Based on the foregoing, the
Page 368
Court refuses to extend aider and abettor
liability to Berdy.
III. CONCLUSION
For the reasons stated above,
Computer Associates' motion to
dismiss Counts I of the Complaint is hereby
denied and granted as to Count II. Berdy's
motion to dismiss Counts I and II as against
him is hereby granted.
So Ordered.
Notes:
1. (a) Commencement. A tender offer shall
commence for the purposes of Section 14(d)
of the Act and the rules promulgated
thereunder at 12:01 a.m. on the date when
the first of the following events occurs.

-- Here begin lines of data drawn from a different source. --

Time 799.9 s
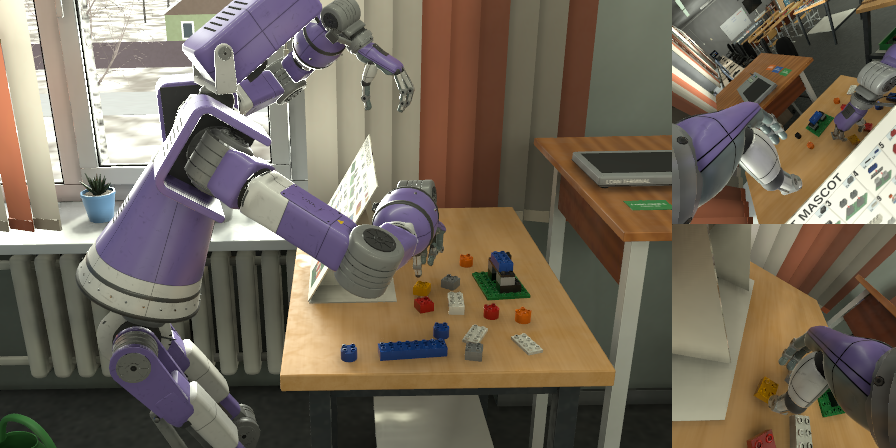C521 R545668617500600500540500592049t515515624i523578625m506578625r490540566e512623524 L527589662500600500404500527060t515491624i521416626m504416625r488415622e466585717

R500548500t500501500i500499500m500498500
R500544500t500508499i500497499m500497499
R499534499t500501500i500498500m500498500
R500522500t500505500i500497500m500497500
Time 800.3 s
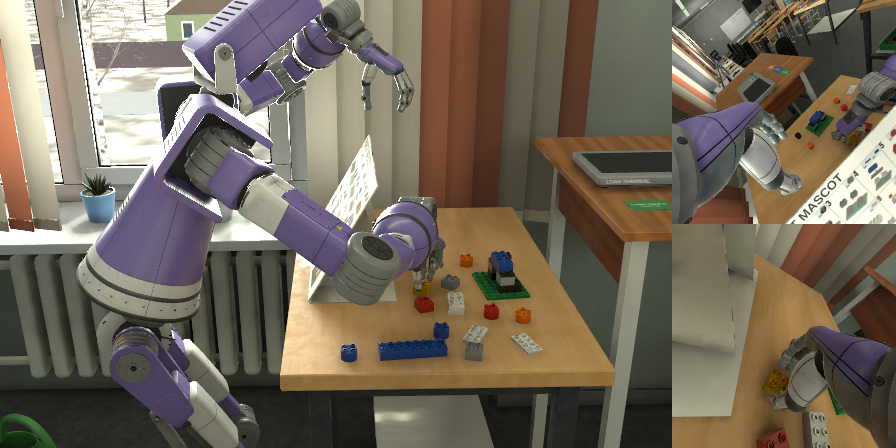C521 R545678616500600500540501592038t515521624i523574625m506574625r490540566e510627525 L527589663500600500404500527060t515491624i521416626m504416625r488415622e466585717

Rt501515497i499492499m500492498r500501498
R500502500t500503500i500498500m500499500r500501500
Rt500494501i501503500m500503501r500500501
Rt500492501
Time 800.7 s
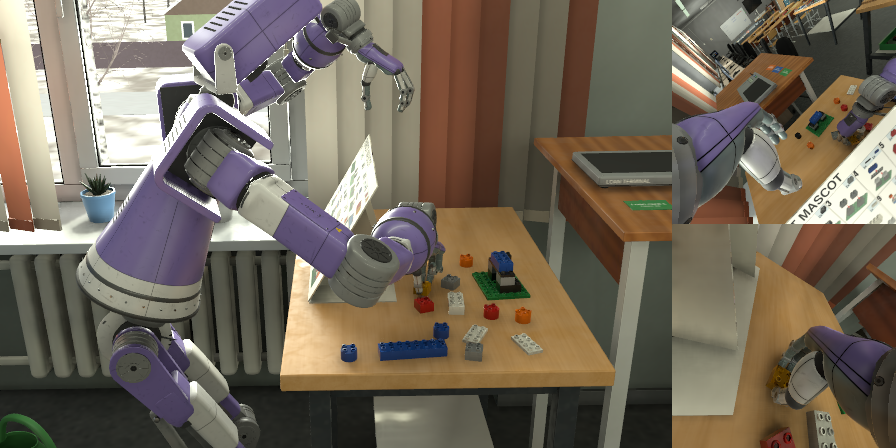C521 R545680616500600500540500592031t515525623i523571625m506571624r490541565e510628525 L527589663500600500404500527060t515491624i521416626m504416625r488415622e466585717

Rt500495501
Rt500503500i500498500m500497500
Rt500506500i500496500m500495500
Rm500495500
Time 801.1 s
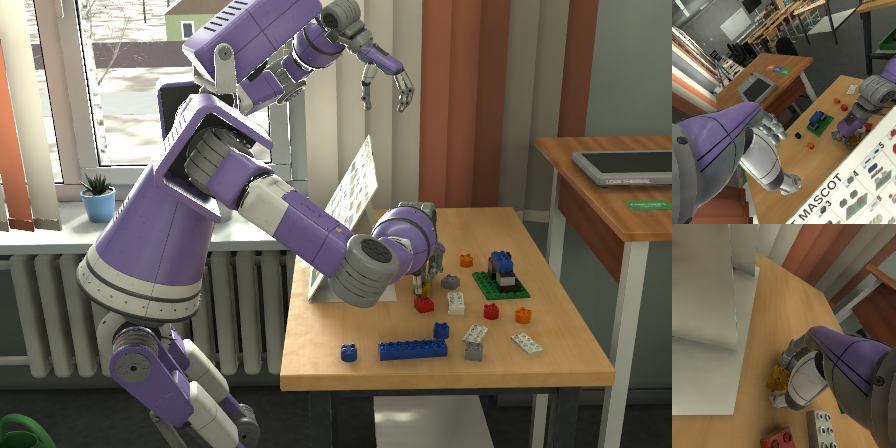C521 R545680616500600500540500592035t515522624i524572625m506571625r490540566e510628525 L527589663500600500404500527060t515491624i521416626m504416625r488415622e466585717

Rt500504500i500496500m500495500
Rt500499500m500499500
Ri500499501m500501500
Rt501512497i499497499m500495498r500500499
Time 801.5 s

(b) Public Announcement. A public
announcement by a bidder through a press
release, newspaper advertisement or public
statement which includes the information in
paragraph (c) of this rule with respect to a
tender offer in which the consideration
consists solely of cash and/or securities
exempt from registration under Section 3 of
the securities Act of 1993 shall be deemed
to constitute the commencement of a tender
offer under paragraph (a)(5) of this rule
except that such tender offer shall not be
deemed to be first published or sent or
given to security holders by the bidder
under paragraph (a)(5) of this rule on the
date of such public announcement, the bidder
either:
(1) Makes a subsequent public
announcement stating that the bidder has
determined not to continue with such tender
offer, in which event paragraph (a)(5) of
this rule shall not apply to the initial
public announcement; or
(2) Complies with Rule 14d-3(a)
and contemporaneously disseminates the
disclosure required by Rule 14d-6 to
security holders pursuant to Rule 14d-4 or
otherwise in which event:
(i) The date of commencement of
such tender offer under paragraph (a) of
this rule will be determined by the date of
information required by Rule 14d-6 is first
published or sent or given to security
holders pursuant to Rule 14d-4 or otherwise;
and
(ii) Notwithstanding paragraph
(b)(2)(i) of this rule, Section 14(d)(7) of
the Act shall be deemed to apply to such
tender offer from the date of such public
announcement.
(c) Information. The information
referred to in paragraph (b) of this rule is
as follows:
(1) The identity of the bidder;
(2) The identity of the subject
company; and
(3) The amount and class of
securities being sought and the price or
range of prices being offered therefor.
(d) Announcements Not Resulting
in Commencement. A public announcement by a
bidder through a press release, newspaper
advertisement or public statement which only
discloses the information in paragraphs
(d)(1) through (d)(3) of this rule
concerning a tender offer in which the
consideration consists solely of cash and/or
securities exempt from registration under
Section 3 of the Securities Act of 1933
shall not be deemed to constitute the
commencement of a tender offer under
paragraph (a)(5) of this rule.
(1) The identity of the bidder;
(2) The identity of the subject
company; and
(3) A statement that the bidder
intends to make a tender offer in the future
for a class of equity securities of the
subject company which statement does not
specify the amount of securities of such
class to be sought or the consideration to
be offered therefor.
2. Adoption of Amendments to Regulation
14D, Exchange Act Release No. 16,384
[1979-1980 Transfer Binder] Fed.Sec.L.Rep. (CCH)
82,373, 82,582 (Nov. 20, 1979).
3. Id. at 82,582-3.
4. Id. at 82,583.
5. Adoption of Rule 10b-13 under the Act,
Securities and Exchange Act Release No. 8712
(Oct. 8, 1969).
6. The Second Circuit has repeatedly
expressed doubt about the availability of a
private right of action under Rule 10b-13.
See
Field v. Trump,
850 F.2d 938, 946 n. 3 (2d Cir.1988);
Beaumont v. American Can Company, 797
F.2d 79, 84 (2d Cir.1986); Kramer v.
Time Warner, Inc., [1990-91 Transfer
Binder] Fed.Sec.L.Rep. (CCH) 95,619 at
97,902 n. 7, 1990 WL 166665 (S.D.N.Y.1990).